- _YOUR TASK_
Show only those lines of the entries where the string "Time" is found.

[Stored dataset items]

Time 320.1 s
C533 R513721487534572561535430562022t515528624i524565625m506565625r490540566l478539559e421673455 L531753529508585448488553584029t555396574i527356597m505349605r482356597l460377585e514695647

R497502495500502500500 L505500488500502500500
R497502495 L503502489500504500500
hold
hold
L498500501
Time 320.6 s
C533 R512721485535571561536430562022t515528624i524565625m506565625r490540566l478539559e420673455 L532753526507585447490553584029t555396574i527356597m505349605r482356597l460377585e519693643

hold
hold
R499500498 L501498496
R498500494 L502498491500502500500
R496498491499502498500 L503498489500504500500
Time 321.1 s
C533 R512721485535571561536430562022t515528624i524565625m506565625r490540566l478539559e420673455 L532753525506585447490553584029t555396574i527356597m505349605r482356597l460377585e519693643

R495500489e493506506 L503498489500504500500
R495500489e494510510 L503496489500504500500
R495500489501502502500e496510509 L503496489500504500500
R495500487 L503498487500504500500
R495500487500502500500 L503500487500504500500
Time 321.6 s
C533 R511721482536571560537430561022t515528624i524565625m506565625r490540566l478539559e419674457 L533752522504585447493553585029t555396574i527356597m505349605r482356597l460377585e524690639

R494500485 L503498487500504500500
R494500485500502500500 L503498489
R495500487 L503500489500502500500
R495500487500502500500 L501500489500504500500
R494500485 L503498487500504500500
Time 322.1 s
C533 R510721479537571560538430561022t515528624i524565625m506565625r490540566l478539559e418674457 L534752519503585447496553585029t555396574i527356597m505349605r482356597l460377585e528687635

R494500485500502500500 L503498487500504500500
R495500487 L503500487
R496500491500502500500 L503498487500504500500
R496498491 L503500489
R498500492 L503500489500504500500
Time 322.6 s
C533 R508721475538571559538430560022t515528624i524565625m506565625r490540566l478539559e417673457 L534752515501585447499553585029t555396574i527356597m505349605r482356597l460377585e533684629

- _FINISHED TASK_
Time 320.1 s
Time 320.6 s
Time 321.1 s
Time 321.6 s
Time 322.1 s
Time 322.6 s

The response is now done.